Two On-Device SLM Deployment Patterns

This isn't the first time KRAFTON has deployed an on-device SLM. inZOI's "Smart Zoi" used Minitron 0.5B for character reasoning tasks such as action selection and daily reflection. The two deployments solve different problems, but the contrast illustrates how much the demands on an on-device model can vary.

inZOI (Smart Zoi) PUBG Ally
Model Minitron 0.5B Minitron 2B (Q4_K_M)
Task Single inference (one-shot) Iterative multi-step reasoning
Tool Use None Enabled
Frequency Once per event Iterative per event

Both run on the Nemotron family and the NVIDIA IGI stack — powering in-game AI with an on-device SLM.

5. Summary

The key architectural shift in PUBG Ally was not the replacement of one system with another, but the expansion of the language model's role — from a workflow component responsible for response generation to an agent capable of selecting tools, interpreting results, and deciding what to do next.
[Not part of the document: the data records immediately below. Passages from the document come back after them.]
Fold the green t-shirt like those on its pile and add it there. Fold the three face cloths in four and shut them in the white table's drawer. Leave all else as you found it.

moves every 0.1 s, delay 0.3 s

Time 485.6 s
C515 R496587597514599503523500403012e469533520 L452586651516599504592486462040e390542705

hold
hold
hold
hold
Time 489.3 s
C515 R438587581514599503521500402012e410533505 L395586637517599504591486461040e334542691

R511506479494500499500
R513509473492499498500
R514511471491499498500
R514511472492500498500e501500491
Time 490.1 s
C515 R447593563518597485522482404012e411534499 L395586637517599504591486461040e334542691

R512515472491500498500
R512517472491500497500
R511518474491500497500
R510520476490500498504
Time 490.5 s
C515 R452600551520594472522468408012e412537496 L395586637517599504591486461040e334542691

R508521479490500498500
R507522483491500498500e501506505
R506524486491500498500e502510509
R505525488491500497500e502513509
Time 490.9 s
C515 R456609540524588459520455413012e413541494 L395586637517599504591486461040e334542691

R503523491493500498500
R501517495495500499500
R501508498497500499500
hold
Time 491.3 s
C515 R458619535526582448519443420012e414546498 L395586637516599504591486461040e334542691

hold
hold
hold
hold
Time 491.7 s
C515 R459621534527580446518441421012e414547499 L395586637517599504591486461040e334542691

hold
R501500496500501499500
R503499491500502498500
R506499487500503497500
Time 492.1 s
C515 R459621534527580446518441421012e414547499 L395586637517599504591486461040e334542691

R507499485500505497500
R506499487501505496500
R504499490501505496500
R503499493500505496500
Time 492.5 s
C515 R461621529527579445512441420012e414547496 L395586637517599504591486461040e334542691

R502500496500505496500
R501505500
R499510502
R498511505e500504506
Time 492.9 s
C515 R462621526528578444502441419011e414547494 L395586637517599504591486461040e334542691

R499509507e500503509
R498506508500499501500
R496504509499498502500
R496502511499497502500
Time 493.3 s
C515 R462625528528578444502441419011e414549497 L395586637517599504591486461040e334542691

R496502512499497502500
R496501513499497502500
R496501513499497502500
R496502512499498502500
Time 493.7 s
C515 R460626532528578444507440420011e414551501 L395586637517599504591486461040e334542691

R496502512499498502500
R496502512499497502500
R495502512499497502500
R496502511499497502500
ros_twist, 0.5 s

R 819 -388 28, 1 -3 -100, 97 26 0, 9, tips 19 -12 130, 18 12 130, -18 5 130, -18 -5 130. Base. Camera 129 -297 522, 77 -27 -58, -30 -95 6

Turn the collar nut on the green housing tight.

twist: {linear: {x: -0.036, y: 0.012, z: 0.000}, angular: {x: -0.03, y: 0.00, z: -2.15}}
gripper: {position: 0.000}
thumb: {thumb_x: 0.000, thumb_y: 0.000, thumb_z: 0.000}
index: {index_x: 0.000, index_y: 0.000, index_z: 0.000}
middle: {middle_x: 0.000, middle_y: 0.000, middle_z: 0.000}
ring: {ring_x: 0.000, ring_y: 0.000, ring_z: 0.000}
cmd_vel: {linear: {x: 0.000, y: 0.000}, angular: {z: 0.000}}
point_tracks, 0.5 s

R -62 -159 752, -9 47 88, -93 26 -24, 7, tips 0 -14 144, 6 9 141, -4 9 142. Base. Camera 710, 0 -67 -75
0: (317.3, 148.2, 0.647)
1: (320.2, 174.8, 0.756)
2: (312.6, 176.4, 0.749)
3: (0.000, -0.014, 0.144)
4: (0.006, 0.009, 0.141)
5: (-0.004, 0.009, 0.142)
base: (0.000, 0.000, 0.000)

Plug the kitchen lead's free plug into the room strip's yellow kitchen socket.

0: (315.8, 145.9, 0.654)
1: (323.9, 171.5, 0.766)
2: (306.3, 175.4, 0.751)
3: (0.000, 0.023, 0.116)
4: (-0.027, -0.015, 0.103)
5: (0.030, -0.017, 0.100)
As that role expanded, so did the requirements placed on the model.

To support this agent loop on player hardware, we chose Nemotron. Multi-turn tool-calling accuracy, Knowledge Distillation within the same architecture family, and game engine integration via IGI SDK and CiG — Nemotron and the NVIDIA runtime stack met all three conditions.

PUBG Ally is set to launch in summer 2026 through PUBG's new Arcade Mode beta.